The Port States Measures Agreement will come into force on June 5
The Port States Measures Agreement (PSMA) will come into force on June 5. It is a new international accord to tackle illegal and under reported fishing. Governments will then be required to inspect foregn fishing vessels that dock in their ports. It was adopted by a FAO conference in 2009.
According to Matthew Camilleri, chief sheperd of the PSMA in the Food and Agricultural Organization (FAO) told IPS, "The vessels themselves have the obligation to prove that their condition and the catches that they have on board are in fact taken legitimately."
The law will partially solve the wider challenge of the decrease on fish stock, as government quotas are still above sustainable levels. One of the fish that has suffered the most is the Pacific Blue Fin Tuna. It is now at just 2.6% of its historical population size.
“They continue to manage it at levels higher than the scientific advice and so they just watch some of these species continue to decline – knowing what they need to do to turn it around – but unable to make those difficult decisions to do that.”
Once the agreement is put into force and the quotas are set, governments must ensure that they adhered to. However, Elizabeth Wilson, director of international ocean policy at Pew Charitable Trusts, says this is not happening. Governments can exceed quotas through illegal, unregulated and unreported fishing. FAO says this accounts up to 26 million tons of fish worth about 23 billion dollars caught every day.

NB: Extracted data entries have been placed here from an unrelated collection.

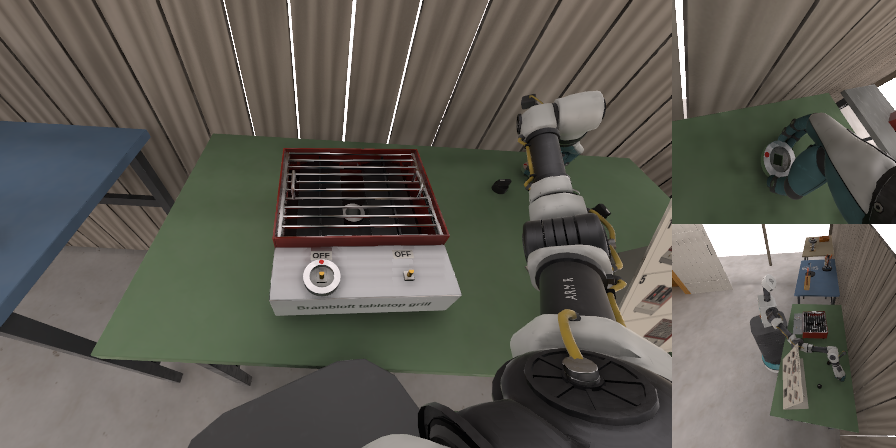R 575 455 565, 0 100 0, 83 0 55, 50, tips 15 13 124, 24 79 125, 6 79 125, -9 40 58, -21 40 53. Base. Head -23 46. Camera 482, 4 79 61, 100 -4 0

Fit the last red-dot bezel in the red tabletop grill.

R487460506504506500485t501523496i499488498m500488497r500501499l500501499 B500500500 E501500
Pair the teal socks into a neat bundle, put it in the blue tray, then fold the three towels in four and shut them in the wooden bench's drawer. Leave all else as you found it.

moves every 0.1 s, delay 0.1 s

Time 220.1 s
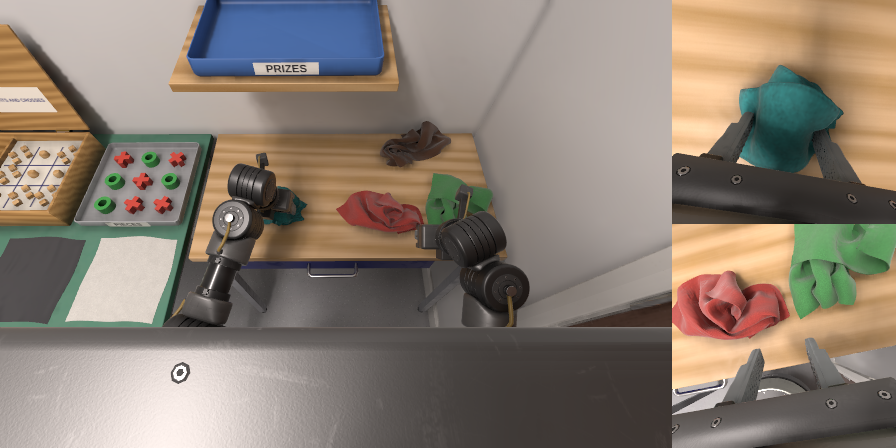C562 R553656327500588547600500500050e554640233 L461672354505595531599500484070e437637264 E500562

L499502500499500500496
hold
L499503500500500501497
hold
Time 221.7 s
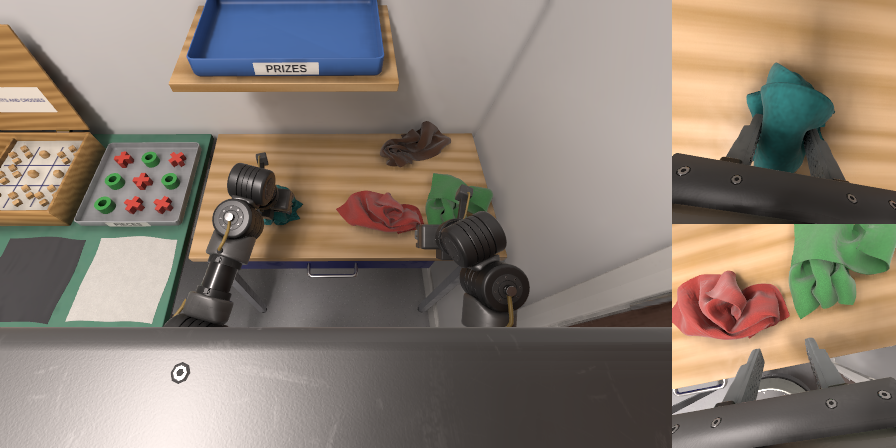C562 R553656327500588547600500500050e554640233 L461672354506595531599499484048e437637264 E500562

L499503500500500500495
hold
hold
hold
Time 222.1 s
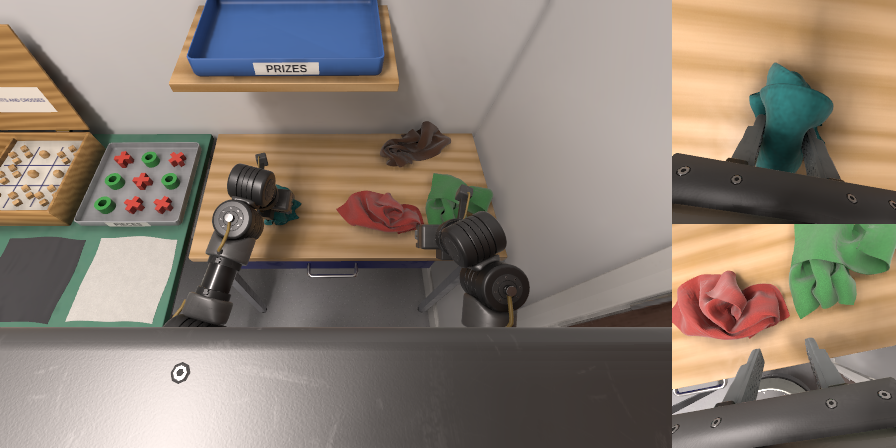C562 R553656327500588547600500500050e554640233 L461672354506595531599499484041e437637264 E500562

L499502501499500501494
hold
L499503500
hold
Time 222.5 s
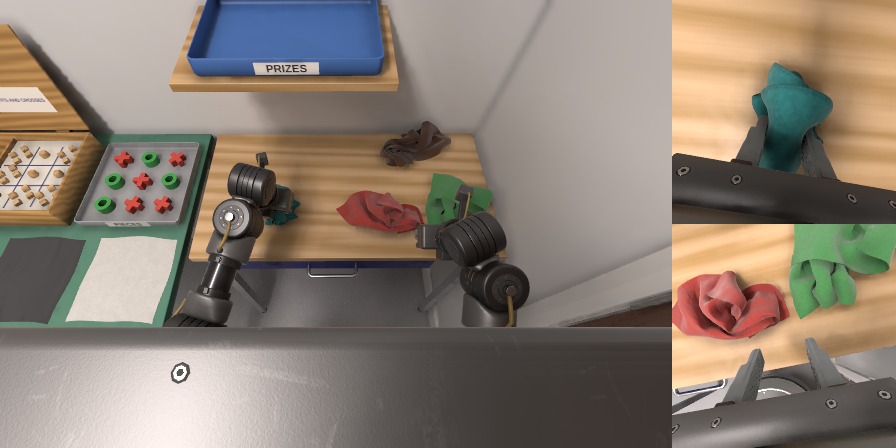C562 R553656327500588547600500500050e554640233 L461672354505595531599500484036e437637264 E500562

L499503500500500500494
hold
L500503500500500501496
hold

57 countries including the European Union have already signed the PSMA, which means, according to Camilleri, the vessels engaged in illegal fishing will have to travel further to land their fish or refuel. He adds it will be effective as long as many possible countries are on board.
More so, illegal fishing is more challenging in developing countries. They are also the most affected by overfishing. For example, the Pacific Islands Countries send fishing vessels to long distances to exploit the high seas of the Pacific ocean.
They lack the adequate resources or know how to combat and monitor the illegal unregulated and unmonitored activities. To solve this FAO plans to increase its work with developing countries but this depends on funding.
Also, fishing operations are becoming increasingly industrialized which endangers traditional fishers' livehoods. “There is definitely a risk to some of these small scale fishermen of these fish being gone and if we sustainably manage species it ensures that those fish will be there to catch for generations to come,” said Wilson.
Waste is also a big problem. Lots of fish are discarded because they are not very valuable, this could be tackle with better training to make use of almost all the fish caught. Marine debris are estimated to outweigh fish by 2050.
The PSMA will also help to detect other illegal activities on ships such as forced labour, drugs or arms smuggling and even human trafficking.